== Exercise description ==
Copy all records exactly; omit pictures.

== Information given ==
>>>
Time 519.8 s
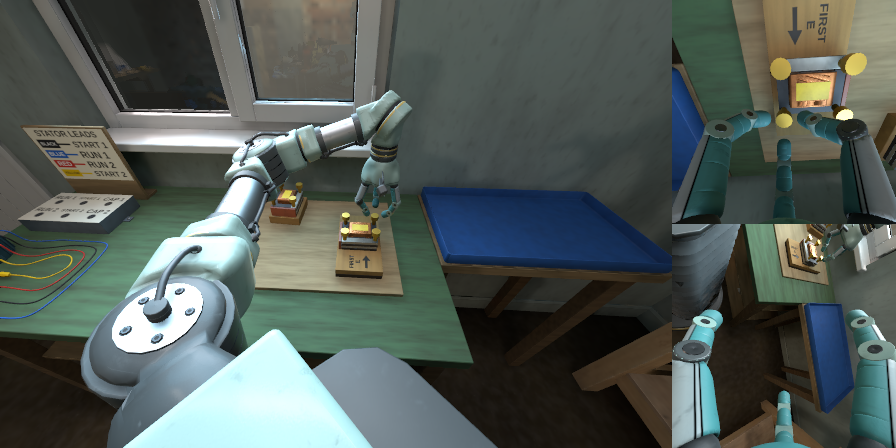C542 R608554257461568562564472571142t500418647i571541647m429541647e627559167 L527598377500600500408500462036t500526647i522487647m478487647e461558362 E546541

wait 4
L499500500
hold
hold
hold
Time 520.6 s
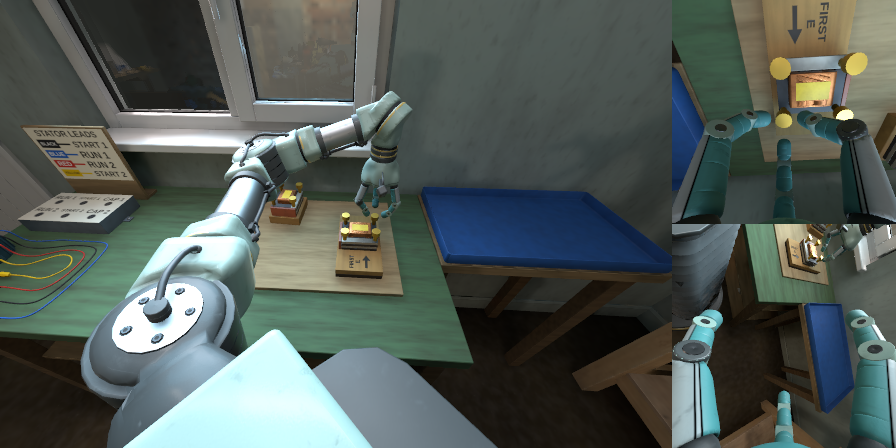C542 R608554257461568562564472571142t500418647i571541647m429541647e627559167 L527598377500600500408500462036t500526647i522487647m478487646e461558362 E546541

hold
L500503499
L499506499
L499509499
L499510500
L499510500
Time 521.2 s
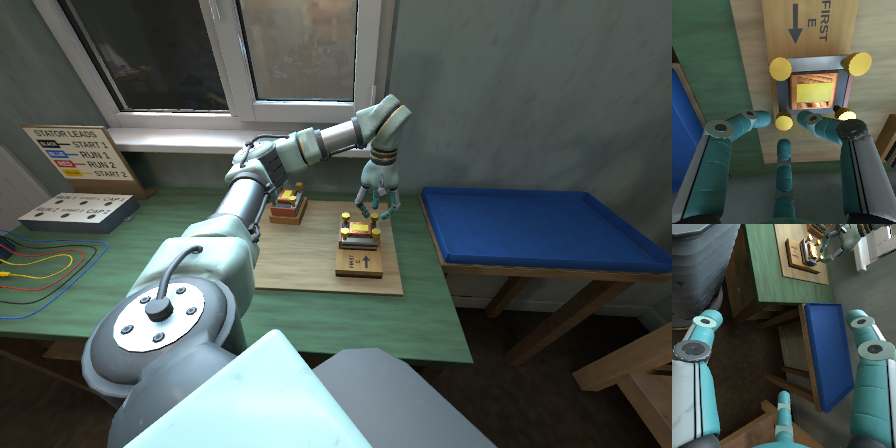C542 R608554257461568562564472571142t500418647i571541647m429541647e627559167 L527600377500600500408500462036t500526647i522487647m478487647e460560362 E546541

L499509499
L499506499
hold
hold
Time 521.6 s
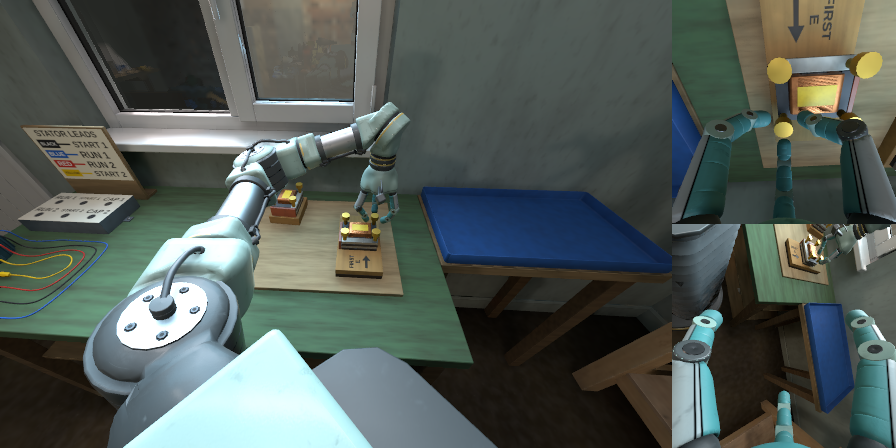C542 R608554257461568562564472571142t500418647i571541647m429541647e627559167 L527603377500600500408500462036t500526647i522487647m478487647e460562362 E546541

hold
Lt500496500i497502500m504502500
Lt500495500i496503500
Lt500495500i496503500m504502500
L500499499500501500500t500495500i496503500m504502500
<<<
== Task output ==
Time 519.8 s
C542 R608554257461568562564472571142t500418647i571541647m429541647e627559167 L527598377500600500408500462036t500526647i522487647m478487647e461558362 E546541

wait 4
L499500500
hold
hold
hold
Time 520.6 s
C542 R608554257461568562564472571142t500418647i571541647m429541647e627559167 L527598377500600500408500462036t500526647i522487647m478487646e461558362 E546541

hold
L500503499
L499506499
L499509499
L499510500
L499510500
Time 521.2 s
C542 R608554257461568562564472571142t500418647i571541647m429541647e627559167 L527600377500600500408500462036t500526647i522487647m478487647e460560362 E546541

L499509499
L499506499
hold
hold
Time 521.6 s
C542 R608554257461568562564472571142t500418647i571541647m429541647e627559167 L527603377500600500408500462036t500526647i522487647m478487647e460562362 E546541

hold
Lt500496500i497502500m504502500
Lt500495500i496503500
Lt500495500i496503500m504502500
L500499499500501500500t500495500i496503500m504502500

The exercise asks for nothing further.